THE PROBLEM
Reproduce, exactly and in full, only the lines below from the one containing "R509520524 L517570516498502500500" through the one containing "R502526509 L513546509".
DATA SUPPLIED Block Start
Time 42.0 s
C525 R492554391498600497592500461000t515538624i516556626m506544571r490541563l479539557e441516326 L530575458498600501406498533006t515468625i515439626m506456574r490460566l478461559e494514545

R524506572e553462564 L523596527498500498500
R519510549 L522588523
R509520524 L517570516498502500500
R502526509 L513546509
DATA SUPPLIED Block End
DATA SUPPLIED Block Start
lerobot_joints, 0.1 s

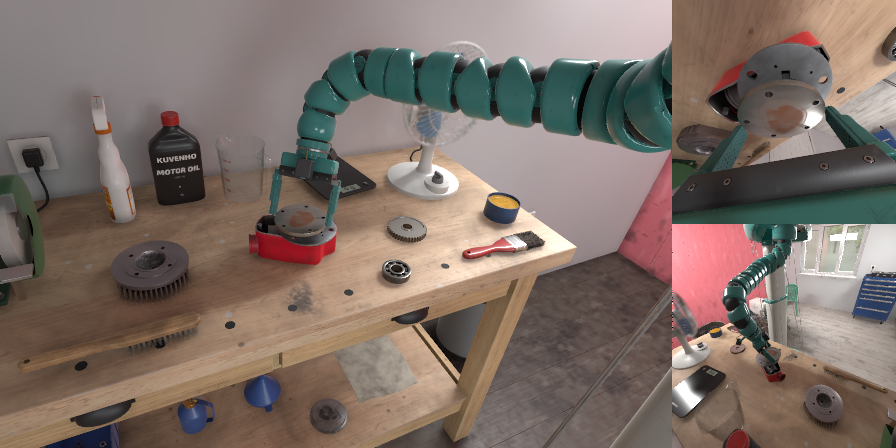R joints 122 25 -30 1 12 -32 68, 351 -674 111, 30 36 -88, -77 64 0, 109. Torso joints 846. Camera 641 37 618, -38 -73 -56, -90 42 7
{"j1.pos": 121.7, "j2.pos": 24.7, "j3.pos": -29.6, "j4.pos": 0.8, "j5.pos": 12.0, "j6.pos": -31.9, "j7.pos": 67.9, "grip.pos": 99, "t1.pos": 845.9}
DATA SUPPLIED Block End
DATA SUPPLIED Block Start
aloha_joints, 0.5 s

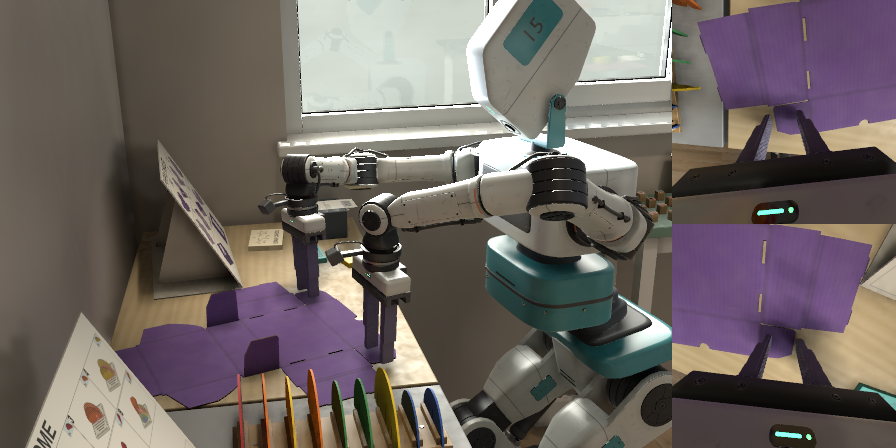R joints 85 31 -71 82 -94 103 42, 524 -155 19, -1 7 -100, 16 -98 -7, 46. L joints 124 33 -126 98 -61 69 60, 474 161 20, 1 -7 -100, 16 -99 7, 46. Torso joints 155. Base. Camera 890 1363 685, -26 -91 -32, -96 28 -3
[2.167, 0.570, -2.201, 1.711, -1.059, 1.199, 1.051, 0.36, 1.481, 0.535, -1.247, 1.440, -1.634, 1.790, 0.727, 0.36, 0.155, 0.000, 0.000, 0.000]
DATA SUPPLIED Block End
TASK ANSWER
R509520524 L517570516498502500500
R502526509 L513546509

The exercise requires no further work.